El sol no es más que una fina rodaja que titila sobre las olas cuando Tom se sienta en la vieja tumbona del porche. A su lado, en la butaca de Isabel, están los cojines que ella misma hizo, con estrellas y una luna creciente bordados. El viento ha amainado, y unas nubes con fisuras naranja intenso se acumulan en el horizonte. Un puntito de luz atraviesa la penumbra: el faro de Hopetoun. Ahora es automático; ya no hacen falta fareros desde que cerró el puerto. Tom piensa en Janus, en el faro al que tanto tiempo dedicó; sus destellos todavía viajan en la oscuridad, allá lejos, hacia los confines del universo.

Todavía nota en los brazos el escaso peso del bebé de Lucy, y esa sensación desentraña el recuerdo físico de sostener a Lucy del mismo modo, y antes de eso, de tener brevemente en brazos a su hijo muerto.
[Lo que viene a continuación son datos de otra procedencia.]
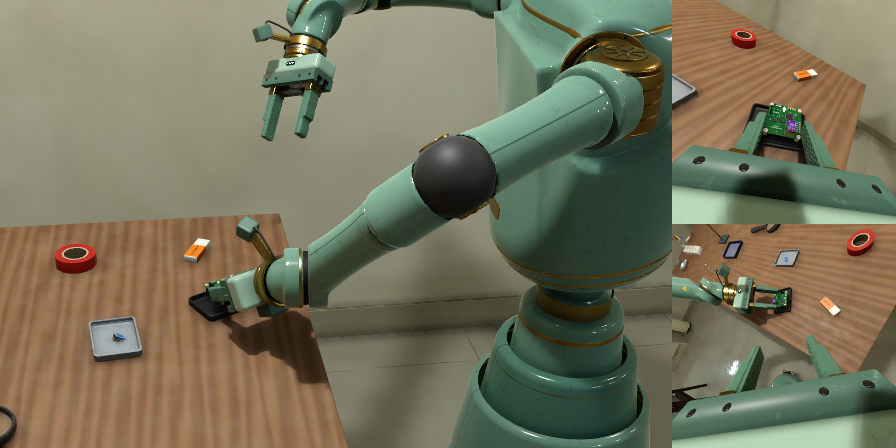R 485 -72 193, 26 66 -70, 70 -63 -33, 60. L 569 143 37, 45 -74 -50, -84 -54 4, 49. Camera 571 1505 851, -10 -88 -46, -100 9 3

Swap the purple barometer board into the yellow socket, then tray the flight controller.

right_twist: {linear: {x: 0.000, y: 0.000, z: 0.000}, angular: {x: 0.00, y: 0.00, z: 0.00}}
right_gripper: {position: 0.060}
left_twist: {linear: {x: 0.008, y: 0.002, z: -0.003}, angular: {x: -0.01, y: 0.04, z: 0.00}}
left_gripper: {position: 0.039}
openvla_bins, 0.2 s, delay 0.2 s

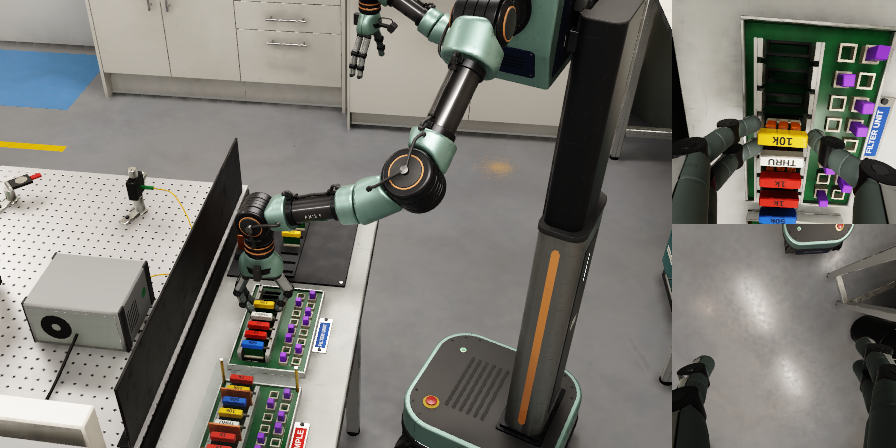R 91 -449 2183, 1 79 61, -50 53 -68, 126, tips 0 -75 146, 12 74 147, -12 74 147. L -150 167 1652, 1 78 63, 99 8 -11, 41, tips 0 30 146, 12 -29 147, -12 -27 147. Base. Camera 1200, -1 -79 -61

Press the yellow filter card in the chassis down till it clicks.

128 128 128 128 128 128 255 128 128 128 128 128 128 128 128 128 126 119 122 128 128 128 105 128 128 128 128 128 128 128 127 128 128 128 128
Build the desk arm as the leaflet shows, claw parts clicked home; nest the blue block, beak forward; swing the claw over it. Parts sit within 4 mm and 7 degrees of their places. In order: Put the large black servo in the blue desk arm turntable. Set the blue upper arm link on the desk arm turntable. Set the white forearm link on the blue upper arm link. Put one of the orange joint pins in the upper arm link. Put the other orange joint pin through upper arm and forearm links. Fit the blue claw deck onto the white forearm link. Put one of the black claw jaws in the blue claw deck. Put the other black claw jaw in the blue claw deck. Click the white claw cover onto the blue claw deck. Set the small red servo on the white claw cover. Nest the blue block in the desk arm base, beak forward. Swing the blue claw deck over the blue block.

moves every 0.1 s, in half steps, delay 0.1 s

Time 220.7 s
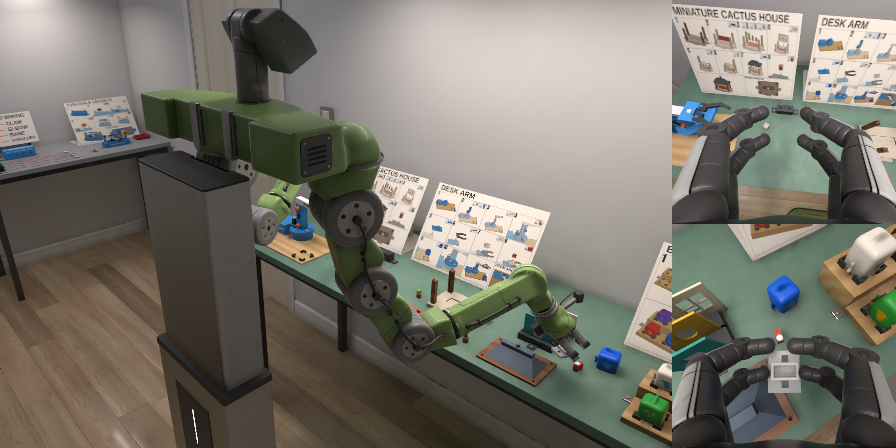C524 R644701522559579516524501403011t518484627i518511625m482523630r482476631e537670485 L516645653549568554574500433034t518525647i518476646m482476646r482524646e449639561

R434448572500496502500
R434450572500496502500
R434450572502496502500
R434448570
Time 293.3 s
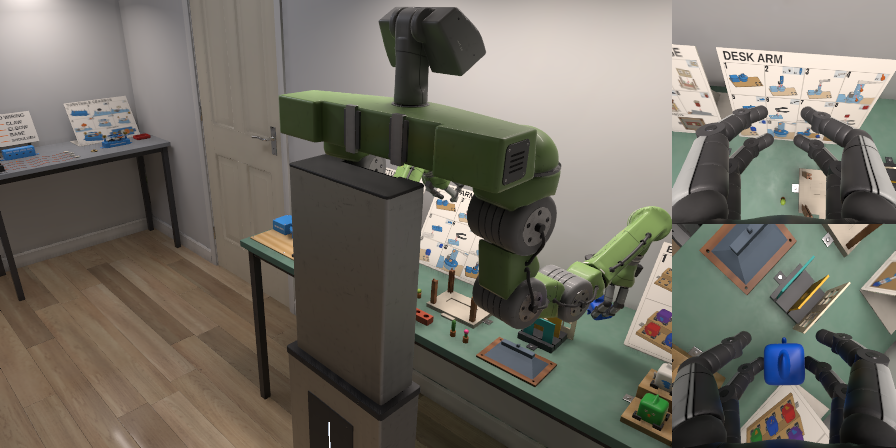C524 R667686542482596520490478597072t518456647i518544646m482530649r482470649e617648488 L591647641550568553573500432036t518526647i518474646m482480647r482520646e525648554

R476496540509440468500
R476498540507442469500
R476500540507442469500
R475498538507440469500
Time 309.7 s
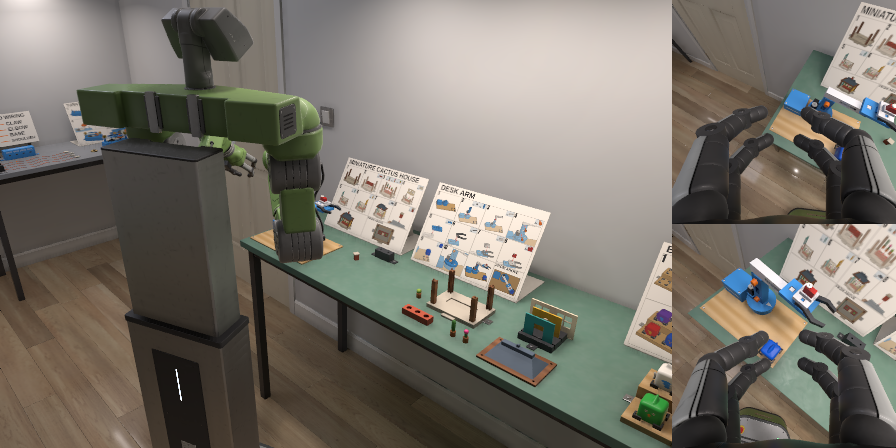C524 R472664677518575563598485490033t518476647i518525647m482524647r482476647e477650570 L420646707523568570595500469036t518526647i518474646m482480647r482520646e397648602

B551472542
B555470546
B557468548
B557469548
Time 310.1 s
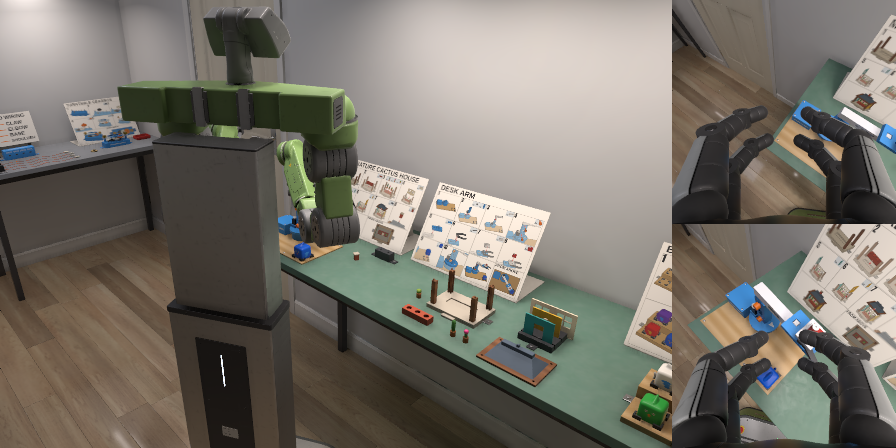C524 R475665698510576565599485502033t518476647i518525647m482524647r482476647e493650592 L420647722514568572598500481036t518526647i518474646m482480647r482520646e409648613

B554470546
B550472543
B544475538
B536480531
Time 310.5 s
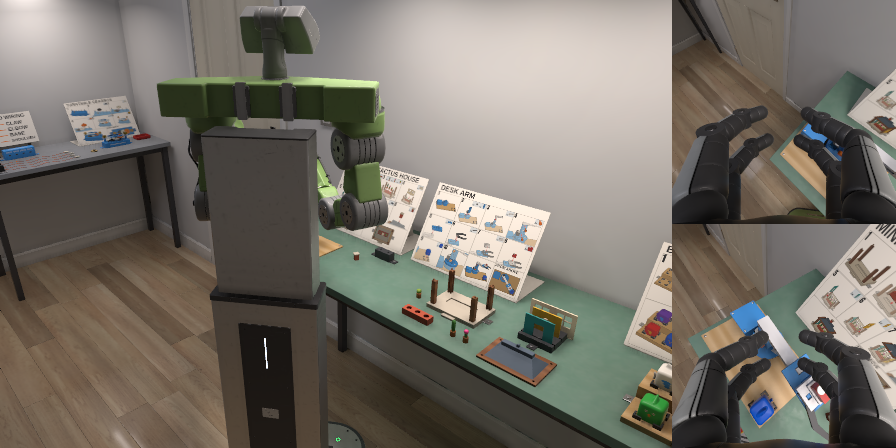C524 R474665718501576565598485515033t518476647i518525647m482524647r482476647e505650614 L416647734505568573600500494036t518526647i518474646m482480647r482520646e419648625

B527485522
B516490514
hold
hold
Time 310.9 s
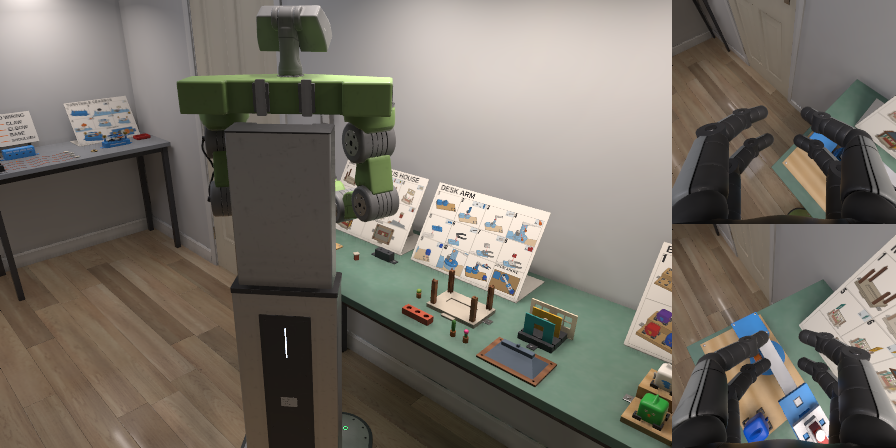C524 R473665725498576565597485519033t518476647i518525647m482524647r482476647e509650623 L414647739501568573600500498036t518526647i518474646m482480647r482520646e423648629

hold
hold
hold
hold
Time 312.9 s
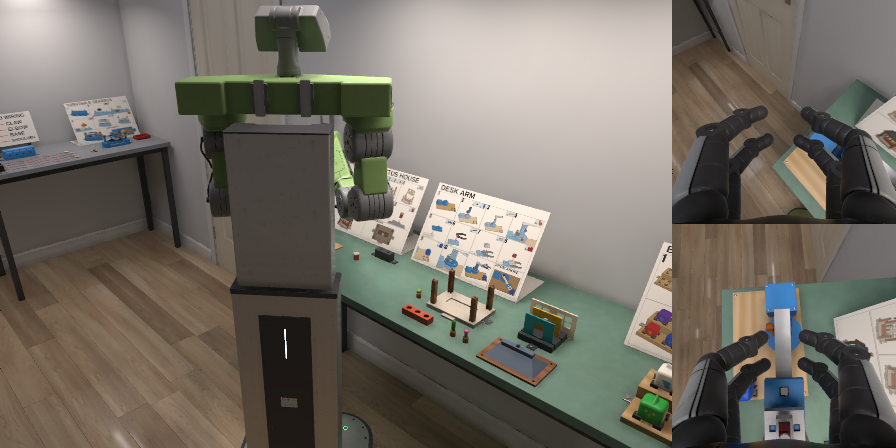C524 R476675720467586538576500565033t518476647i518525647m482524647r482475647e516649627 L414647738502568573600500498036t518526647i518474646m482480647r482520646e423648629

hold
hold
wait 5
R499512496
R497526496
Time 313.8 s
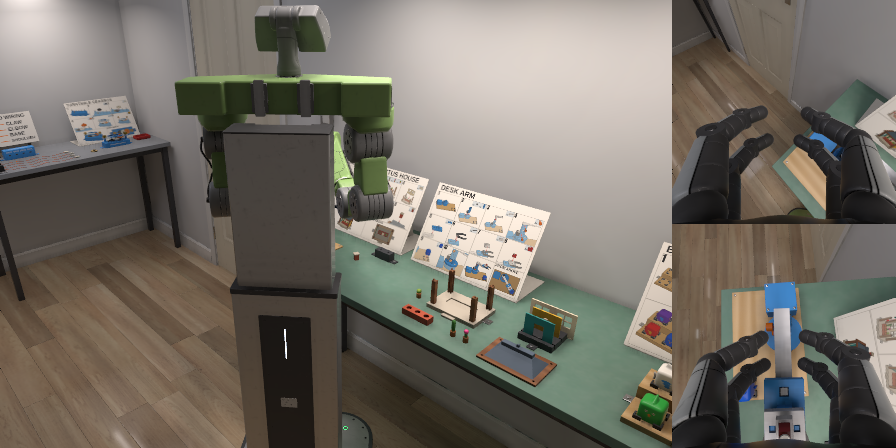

Qué diferentes habrían sido muchas vidas si ese niño hubiera sobrevivido. Musita este pensamiento largo rato, y luego suspira. De nada sirve pensarlo. Una vez que echas a andar por ese camino, no tiene fin. Él ha vivido la vida que ha vivido. Ha amado a la mujer que ha amado. Nadie ha recorrido ni recorrerá nunca el mismo camino en este mundo, y Tom lo acepta. Todavía echa de menos a Isabel: su sonrisa, la suavidad de su piel. Las lágrimas que ha reprimido delante de Lucy resbalan ahora por sus mejillas.

Gira la cabeza y ve la luna llena, que aparece poco a poco en el cielo como un contrapeso en ese otro horizonte, alzada por el sol poniente. Todo fin es el inicio de algo más. El pequeño Christopher ha nacido en un mundo que Tom jamás habría imaginado. Quizá ese niño no tenga que vivir una guerra. Lucy-Grace también pertenece a un futuro que Tom sólo puede intuir. Si ella quiere a su hijo la mitad de lo que Isabel la quiso, el niño tiene todas las de ganar.

Todavía quedan días por vivir. Y Tom sabe que al hombre que inicia ese viaje le han dado forma todos los días y todas las personas que ha ido encontrando por el camino. Las cicatrices no son sino otra clase de recuerdos. Isabel forma parte de él, lo acompaña esté donde esté, igual que la guerra, el faro y el océano. Pronto los días se cerrarán sobre sus vidas, crecerá la hierba sobre sus tumbas, hasta que su historia no sea más que una lápida que nadie visita.

El océano va rindiéndose a la noche, y Tom sabe que la luz volverá a aparecer.